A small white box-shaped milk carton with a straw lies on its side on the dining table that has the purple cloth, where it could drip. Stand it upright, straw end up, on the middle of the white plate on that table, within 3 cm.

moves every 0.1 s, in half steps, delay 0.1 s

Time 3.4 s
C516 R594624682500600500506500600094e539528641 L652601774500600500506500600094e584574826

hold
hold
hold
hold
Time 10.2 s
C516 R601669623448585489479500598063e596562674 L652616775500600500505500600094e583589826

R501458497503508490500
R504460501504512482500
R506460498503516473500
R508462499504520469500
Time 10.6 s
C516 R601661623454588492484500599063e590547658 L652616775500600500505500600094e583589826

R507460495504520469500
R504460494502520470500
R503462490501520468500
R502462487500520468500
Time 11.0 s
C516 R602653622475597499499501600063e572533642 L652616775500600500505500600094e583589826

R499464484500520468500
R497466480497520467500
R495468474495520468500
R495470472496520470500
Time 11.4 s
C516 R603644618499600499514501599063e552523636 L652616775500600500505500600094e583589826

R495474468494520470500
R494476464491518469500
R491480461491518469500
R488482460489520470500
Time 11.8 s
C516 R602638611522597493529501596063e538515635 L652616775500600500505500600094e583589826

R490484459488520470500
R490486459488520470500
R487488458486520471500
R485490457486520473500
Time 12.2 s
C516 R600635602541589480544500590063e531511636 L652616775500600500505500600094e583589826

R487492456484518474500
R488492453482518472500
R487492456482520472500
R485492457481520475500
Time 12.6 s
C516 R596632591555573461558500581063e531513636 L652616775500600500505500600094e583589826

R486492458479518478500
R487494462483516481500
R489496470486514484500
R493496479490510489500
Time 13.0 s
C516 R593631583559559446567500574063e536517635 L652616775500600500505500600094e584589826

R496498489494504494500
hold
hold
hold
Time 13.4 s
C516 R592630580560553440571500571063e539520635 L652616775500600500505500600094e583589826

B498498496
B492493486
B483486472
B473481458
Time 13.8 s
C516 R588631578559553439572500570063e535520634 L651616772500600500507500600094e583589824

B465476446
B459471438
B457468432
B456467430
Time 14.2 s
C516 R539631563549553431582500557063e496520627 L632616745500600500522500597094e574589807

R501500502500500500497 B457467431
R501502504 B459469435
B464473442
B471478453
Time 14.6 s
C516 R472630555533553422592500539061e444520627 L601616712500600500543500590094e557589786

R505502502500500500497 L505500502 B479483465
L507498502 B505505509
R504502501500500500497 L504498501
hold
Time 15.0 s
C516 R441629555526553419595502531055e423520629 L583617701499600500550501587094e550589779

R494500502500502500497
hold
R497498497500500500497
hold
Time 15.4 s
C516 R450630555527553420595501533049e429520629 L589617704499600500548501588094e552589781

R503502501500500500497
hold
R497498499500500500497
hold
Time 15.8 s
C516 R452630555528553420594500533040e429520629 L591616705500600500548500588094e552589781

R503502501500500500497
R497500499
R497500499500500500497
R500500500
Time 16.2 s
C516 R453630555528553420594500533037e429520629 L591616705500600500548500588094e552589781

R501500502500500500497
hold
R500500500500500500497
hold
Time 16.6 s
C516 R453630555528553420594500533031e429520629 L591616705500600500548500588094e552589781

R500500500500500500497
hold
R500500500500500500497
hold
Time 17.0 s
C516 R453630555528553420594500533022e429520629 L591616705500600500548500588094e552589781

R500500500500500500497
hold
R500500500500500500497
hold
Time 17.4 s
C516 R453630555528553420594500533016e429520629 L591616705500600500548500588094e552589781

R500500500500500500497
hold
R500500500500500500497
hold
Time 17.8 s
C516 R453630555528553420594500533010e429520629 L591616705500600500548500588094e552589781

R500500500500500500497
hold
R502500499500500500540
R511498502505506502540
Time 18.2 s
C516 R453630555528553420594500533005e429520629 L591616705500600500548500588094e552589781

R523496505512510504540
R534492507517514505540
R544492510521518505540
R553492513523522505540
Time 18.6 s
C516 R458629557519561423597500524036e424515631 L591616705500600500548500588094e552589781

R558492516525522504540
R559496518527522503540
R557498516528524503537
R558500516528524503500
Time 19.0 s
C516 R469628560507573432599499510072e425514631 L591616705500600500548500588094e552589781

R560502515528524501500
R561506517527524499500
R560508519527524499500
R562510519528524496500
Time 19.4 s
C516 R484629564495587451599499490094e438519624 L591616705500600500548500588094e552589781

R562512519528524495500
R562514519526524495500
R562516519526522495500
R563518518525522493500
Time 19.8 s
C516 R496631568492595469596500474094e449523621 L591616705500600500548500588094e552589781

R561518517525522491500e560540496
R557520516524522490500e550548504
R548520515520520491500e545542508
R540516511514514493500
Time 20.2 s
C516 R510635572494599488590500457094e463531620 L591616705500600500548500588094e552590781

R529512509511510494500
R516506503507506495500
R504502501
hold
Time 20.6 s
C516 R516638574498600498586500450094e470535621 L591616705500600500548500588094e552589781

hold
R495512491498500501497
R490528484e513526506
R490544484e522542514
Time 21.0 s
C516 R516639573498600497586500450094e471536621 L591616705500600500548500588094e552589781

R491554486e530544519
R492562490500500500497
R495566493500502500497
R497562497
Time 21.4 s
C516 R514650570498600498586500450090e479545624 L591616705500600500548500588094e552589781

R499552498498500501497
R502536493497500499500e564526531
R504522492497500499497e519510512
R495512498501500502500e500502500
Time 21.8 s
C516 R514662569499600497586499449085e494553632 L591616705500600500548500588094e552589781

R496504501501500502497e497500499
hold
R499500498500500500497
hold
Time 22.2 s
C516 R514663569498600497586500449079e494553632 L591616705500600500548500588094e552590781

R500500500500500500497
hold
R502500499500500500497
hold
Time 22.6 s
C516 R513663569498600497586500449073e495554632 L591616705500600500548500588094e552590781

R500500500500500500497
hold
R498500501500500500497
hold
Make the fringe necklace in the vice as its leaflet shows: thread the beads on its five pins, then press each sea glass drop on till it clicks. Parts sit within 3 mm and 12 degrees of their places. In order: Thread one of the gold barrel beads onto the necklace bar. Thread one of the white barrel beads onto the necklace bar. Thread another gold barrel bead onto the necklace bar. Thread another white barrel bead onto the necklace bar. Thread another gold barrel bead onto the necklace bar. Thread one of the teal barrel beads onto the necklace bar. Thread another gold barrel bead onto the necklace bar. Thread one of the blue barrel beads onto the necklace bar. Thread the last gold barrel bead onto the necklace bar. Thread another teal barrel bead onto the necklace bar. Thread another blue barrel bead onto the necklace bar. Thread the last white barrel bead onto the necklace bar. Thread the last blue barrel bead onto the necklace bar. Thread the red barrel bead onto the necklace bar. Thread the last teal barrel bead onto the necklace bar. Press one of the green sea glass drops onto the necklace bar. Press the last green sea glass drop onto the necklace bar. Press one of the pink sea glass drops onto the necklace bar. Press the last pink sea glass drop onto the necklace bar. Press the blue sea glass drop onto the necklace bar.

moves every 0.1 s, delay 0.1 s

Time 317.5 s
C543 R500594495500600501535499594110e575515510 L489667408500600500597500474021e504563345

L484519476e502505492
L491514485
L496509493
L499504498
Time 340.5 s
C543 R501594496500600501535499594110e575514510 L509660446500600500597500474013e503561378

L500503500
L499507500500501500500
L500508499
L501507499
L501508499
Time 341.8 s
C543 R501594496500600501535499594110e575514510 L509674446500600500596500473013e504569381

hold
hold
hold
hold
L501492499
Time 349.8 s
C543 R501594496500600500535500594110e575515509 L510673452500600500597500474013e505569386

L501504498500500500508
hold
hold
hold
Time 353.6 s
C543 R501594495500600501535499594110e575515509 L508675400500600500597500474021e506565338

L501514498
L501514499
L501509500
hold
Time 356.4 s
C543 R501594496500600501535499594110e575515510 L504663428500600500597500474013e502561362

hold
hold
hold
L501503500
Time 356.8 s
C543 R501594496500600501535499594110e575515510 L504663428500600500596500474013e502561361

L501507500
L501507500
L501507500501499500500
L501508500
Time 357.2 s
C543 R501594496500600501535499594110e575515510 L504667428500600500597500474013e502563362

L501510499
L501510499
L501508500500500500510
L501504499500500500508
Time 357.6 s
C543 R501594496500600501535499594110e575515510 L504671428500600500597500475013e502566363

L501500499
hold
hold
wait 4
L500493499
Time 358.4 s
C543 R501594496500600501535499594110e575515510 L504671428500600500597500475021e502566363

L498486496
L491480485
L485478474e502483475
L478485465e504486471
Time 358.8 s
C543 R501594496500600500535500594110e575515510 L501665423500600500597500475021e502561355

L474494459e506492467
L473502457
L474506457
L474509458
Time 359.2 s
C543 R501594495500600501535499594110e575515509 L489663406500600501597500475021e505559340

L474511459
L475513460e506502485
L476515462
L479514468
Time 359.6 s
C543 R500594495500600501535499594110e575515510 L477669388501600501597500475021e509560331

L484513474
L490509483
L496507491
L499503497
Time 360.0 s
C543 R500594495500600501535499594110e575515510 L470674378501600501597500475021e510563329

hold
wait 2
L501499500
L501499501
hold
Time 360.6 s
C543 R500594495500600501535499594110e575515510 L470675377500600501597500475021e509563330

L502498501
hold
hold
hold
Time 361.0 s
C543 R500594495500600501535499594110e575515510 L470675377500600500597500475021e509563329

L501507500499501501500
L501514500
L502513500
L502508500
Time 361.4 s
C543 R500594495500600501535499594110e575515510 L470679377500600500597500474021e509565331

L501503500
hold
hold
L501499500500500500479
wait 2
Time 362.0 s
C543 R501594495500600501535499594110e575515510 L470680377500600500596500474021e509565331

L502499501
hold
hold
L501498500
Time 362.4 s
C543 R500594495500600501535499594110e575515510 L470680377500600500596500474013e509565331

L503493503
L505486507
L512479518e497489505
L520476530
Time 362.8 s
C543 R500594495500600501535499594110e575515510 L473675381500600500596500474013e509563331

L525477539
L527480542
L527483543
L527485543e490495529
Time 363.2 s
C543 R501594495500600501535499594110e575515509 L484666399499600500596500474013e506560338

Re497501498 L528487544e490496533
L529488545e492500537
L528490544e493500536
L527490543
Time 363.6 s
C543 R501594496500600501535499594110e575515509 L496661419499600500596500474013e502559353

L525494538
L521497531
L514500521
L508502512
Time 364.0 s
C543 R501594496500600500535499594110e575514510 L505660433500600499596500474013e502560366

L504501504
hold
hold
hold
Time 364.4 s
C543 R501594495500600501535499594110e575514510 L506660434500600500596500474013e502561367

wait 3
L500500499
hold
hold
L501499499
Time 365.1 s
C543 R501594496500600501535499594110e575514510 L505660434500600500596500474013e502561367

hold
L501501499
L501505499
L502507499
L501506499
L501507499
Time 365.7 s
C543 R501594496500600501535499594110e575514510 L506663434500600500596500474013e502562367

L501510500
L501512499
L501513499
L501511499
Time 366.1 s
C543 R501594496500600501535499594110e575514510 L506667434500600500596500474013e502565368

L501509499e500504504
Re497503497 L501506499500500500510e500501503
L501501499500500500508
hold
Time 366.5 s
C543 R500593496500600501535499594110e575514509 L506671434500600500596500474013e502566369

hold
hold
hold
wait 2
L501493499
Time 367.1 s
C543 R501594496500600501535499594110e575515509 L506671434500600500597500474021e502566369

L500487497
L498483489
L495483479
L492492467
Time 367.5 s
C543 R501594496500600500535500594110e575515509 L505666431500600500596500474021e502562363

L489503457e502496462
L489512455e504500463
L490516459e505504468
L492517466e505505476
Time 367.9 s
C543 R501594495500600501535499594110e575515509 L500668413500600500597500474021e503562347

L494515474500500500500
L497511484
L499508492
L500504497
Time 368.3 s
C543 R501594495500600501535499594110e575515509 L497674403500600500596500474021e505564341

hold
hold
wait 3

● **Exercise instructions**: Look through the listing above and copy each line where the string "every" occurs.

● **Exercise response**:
moves every 0.1 s, in half steps, delay 0.1 s
moves every 0.1 s, delay 0.1 s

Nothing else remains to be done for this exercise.